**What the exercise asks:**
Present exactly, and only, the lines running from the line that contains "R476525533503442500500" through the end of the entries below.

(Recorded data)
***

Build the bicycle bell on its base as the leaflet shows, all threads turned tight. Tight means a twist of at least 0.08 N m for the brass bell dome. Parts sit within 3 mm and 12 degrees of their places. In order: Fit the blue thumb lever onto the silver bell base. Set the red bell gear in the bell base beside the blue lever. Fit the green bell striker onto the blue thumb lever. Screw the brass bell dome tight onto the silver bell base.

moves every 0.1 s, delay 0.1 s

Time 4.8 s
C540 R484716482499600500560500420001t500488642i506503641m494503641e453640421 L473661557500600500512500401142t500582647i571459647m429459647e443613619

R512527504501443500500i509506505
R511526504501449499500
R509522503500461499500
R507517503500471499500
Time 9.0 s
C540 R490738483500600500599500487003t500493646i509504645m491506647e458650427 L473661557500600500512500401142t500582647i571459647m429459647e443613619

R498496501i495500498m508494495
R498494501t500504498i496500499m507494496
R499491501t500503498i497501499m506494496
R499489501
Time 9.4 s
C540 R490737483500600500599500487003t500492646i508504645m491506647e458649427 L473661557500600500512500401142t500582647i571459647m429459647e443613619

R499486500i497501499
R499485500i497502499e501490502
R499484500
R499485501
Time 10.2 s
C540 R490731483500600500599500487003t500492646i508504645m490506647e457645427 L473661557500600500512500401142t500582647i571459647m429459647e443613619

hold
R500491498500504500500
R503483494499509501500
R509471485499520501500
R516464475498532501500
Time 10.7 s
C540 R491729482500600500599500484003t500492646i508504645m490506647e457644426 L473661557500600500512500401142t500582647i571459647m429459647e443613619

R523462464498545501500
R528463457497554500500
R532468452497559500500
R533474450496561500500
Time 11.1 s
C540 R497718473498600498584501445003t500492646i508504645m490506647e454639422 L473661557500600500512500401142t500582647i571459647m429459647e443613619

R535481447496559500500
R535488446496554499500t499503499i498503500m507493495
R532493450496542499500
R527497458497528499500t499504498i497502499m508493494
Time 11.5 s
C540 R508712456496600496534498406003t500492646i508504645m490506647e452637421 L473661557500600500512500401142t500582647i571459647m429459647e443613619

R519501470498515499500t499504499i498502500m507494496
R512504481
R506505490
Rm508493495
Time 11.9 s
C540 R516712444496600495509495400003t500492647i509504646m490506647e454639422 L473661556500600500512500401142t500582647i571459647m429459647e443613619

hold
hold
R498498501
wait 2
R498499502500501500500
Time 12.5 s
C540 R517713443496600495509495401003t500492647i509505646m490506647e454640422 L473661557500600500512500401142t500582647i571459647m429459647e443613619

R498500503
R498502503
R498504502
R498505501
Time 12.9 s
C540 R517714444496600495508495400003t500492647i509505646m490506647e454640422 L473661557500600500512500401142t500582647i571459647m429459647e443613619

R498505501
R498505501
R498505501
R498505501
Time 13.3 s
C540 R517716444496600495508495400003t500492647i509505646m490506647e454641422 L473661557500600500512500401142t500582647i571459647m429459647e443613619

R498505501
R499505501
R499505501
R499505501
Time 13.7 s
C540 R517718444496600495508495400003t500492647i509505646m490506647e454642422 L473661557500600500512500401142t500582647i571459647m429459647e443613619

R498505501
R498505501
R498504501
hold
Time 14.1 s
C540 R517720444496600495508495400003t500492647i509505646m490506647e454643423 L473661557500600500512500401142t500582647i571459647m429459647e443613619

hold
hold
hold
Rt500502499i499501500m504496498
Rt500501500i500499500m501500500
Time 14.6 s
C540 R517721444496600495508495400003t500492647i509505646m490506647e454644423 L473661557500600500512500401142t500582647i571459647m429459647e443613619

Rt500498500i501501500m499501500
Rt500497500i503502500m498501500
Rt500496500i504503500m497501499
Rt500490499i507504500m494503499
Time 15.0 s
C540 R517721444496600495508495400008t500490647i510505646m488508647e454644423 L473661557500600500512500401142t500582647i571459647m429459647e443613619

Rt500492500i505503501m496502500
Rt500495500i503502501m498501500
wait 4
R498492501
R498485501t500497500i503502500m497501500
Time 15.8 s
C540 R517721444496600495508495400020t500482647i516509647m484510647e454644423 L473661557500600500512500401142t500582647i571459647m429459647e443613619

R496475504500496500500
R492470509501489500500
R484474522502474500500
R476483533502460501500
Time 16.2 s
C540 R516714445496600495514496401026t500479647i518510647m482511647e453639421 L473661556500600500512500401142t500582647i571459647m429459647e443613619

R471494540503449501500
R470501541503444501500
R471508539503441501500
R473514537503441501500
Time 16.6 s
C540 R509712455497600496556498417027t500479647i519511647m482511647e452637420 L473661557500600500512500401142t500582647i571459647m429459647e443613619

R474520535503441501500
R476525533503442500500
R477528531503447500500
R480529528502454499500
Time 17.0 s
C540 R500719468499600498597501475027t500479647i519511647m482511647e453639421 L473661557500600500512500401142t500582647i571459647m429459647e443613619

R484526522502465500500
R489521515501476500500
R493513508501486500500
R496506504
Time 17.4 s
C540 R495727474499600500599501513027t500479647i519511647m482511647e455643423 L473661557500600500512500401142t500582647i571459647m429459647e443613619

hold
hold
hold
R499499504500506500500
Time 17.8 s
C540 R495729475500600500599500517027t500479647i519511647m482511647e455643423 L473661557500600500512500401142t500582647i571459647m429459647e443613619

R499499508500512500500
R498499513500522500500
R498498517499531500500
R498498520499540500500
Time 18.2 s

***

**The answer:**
R476525533503442500500
R477528531503447500500
R480529528502454499500
Time 17.0 s
C540 R500719468499600498597501475027t500479647i519511647m482511647e453639421 L473661557500600500512500401142t500582647i571459647m429459647e443613619

R484526522502465500500
R489521515501476500500
R493513508501486500500
R496506504
Time 17.4 s
C540 R495727474499600500599501513027t500479647i519511647m482511647e455643423 L473661557500600500512500401142t500582647i571459647m429459647e443613619

hold
hold
hold
R499499504500506500500
Time 17.8 s
C540 R495729475500600500599500517027t500479647i519511647m482511647e455643423 L473661557500600500512500401142t500582647i571459647m429459647e443613619

R499499508500512500500
R498499513500522500500
R498498517499531500500
R498498520499540500500
Time 18.2 s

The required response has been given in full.